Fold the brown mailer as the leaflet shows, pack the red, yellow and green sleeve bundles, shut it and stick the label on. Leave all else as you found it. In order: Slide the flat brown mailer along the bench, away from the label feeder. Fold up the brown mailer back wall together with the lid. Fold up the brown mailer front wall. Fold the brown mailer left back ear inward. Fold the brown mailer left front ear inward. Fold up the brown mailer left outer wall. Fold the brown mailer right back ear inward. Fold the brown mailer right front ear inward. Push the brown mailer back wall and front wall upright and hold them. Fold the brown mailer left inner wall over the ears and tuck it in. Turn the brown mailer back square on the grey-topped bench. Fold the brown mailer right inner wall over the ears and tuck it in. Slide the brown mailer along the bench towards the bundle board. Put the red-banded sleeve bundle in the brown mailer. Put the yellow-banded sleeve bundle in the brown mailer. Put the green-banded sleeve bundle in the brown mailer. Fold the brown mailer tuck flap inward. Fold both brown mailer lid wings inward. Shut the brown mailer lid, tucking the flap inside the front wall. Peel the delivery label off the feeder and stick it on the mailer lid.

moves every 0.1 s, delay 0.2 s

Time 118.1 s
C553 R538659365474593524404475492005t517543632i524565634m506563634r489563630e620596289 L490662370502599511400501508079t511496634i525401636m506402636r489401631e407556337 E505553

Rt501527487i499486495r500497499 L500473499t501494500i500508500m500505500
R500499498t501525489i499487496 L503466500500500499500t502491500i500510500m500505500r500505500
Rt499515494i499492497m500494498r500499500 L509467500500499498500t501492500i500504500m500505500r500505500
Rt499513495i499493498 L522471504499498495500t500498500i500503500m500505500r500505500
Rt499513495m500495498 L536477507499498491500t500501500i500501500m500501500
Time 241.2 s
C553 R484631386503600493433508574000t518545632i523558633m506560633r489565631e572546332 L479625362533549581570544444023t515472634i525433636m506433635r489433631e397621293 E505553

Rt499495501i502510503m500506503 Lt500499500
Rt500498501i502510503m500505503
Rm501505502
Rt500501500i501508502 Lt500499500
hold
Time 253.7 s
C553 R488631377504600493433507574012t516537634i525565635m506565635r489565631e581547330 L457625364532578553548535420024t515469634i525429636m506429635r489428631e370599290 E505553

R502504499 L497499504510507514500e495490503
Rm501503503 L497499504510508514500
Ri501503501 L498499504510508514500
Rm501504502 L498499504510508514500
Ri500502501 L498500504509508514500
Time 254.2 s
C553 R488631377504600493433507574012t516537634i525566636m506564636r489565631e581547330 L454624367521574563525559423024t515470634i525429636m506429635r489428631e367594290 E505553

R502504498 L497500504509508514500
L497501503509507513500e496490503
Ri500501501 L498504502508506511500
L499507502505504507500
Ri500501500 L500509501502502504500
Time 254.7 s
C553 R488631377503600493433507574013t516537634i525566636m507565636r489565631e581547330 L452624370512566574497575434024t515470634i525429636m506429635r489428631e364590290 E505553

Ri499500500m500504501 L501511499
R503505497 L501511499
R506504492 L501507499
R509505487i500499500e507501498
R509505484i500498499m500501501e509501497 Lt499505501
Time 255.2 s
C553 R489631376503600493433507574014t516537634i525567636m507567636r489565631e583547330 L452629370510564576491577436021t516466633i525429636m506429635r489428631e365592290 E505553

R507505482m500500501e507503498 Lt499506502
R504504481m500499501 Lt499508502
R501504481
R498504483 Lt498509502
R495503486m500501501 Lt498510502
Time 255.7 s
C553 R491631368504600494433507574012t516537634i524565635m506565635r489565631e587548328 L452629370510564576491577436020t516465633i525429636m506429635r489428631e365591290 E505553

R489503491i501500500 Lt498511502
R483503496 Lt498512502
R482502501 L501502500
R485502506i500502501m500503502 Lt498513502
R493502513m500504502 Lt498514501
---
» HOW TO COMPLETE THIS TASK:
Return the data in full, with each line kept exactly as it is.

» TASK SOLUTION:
Fold the brown mailer as the leaflet shows, pack the red, yellow and green sleeve bundles, shut it and stick the label on. Leave all else as you found it. In order: Slide the flat brown mailer along the bench, away from the label feeder. Fold up the brown mailer back wall together with the lid. Fold up the brown mailer front wall. Fold the brown mailer left back ear inward. Fold the brown mailer left front ear inward. Fold up the brown mailer left outer wall. Fold the brown mailer right back ear inward. Fold the brown mailer right front ear inward. Push the brown mailer back wall and front wall upright and hold them. Fold the brown mailer left inner wall over the ears and tuck it in. Turn the brown mailer back square on the grey-topped bench. Fold the brown mailer right inner wall over the ears and tuck it in. Slide the brown mailer along the bench towards the bundle board. Put the red-banded sleeve bundle in the brown mailer. Put the yellow-banded sleeve bundle in the brown mailer. Put the green-banded sleeve bundle in the brown mailer. Fold the brown mailer tuck flap inward. Fold both brown mailer lid wings inward. Shut the brown mailer lid, tucking the flap inside the front wall. Peel the delivery label off the feeder and stick it on the mailer lid.

moves every 0.1 s, delay 0.2 s

Time 118.1 s
C553 R538659365474593524404475492005t517543632i524565634m506563634r489563630e620596289 L490662370502599511400501508079t511496634i525401636m506402636r489401631e407556337 E505553

Rt501527487i499486495r500497499 L500473499t501494500i500508500m500505500
R500499498t501525489i499487496 L503466500500500499500t502491500i500510500m500505500r500505500
Rt499515494i499492497m500494498r500499500 L509467500500499498500t501492500i500504500m500505500r500505500
Rt499513495i499493498 L522471504499498495500t500498500i500503500m500505500r500505500
Rt499513495m500495498 L536477507499498491500t500501500i500501500m500501500
Time 241.2 s
C553 R484631386503600493433508574000t518545632i523558633m506560633r489565631e572546332 L479625362533549581570544444023t515472634i525433636m506433635r489433631e397621293 E505553

Rt499495501i502510503m500506503 Lt500499500
Rt500498501i502510503m500505503
Rm501505502
Rt500501500i501508502 Lt500499500
hold
Time 253.7 s
C553 R488631377504600493433507574012t516537634i525565635m506565635r489565631e581547330 L457625364532578553548535420024t515469634i525429636m506429635r489428631e370599290 E505553

R502504499 L497499504510507514500e495490503
Rm501503503 L497499504510508514500
Ri501503501 L498499504510508514500
Rm501504502 L498499504510508514500
Ri500502501 L498500504509508514500
Time 254.2 s
C553 R488631377504600493433507574012t516537634i525566636m506564636r489565631e581547330 L454624367521574563525559423024t515470634i525429636m506429635r489428631e367594290 E505553

R502504498 L497500504509508514500
L497501503509507513500e496490503
Ri500501501 L498504502508506511500
L499507502505504507500
Ri500501500 L500509501502502504500
Time 254.7 s
C553 R488631377503600493433507574013t516537634i525566636m507565636r489565631e581547330 L452624370512566574497575434024t515470634i525429636m506429635r489428631e364590290 E505553

Ri499500500m500504501 L501511499
R503505497 L501511499
R506504492 L501507499
R509505487i500499500e507501498
R509505484i500498499m500501501e509501497 Lt499505501
Time 255.2 s
C553 R489631376503600493433507574014t516537634i525567636m507567636r489565631e583547330 L452629370510564576491577436021t516466633i525429636m506429635r489428631e365592290 E505553

R507505482m500500501e507503498 Lt499506502
R504504481m500499501 Lt499508502
R501504481
R498504483 Lt498509502
R495503486m500501501 Lt498510502
Time 255.7 s
C553 R491631368504600494433507574012t516537634i524565635m506565635r489565631e587548328 L452629370510564576491577436020t516465633i525429636m506429635r489428631e365591290 E505553

R489503491i501500500 Lt498511502
R483503496 Lt498512502
R482502501 L501502500
R485502506i500502501m500503502 Lt498513502
R493502513m500504502 Lt498514501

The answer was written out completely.